No, because you don't have to legally do any of those things. Just as you don't legally rescind your birth surname when you get married (you are legally either or both as you choose) so you don't legally rescind your current (and exhusbands name) to change it to a new husbands.

Magda72 · 10/04/2018 10:50

Actually I think you do. At least in Ireland. When I thought about taking my exh's name when we married I was told I needed to produce my marriage cert as evidence that I COULD change my name otherwise it was illegal. I was told this by banks, revenue, passport office etc.
When divorcing my solicitor told me I'd need to produce my divorce cert in order to change my name back to my maiden name if I had legally taken exh's name but I hadn't.

RepealMay25th · 10/04/2018 10:55

Well of course you have to produce a marriage cert to show that you are legally entitled to be known by the name! Thats just called ID.

That's not to make any legal change, its just proof.

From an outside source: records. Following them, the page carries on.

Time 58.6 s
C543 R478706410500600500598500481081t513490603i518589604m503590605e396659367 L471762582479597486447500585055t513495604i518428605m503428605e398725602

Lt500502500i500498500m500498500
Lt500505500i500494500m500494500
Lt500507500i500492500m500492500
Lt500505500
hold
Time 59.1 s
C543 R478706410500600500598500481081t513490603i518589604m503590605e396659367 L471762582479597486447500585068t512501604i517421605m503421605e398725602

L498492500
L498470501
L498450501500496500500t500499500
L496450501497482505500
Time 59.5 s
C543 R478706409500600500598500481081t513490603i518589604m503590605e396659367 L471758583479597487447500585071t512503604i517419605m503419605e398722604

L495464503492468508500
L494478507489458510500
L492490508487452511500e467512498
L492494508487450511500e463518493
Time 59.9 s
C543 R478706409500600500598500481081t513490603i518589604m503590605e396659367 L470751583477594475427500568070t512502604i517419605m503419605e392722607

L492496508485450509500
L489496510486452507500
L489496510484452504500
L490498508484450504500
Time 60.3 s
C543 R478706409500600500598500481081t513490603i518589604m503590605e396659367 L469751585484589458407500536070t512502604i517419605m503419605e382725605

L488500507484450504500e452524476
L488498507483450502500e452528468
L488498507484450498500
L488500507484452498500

Otherwise you could walk into any bank and ask them to put a new name on your account and clearly that isn't possible.
You seem to have confused proving your identity with legal changes.

Magda72 · 10/04/2018 11:02

Eh no, legal identity is very important!
A person's first legal identity is the name on your birth cert! I can call myself Lucy but I'm still Madga whether I like it or not - until such time as I legally change it!

EasterRobin · 10/04/2018 11:05

It's probably more annoying for her than for you. I bet she wished she'd kept her maiden name and used that for all her kids.

But she didn't and now she's trying to make the best of it. Giving all her kids the same surname shows they are siblings and all part of the same family. This is important for them.

Your husband did promise to be with her until he died. So I guess they both made mistakes on that one. Leave her be, and wish her luck in doing her best to unite a blended family.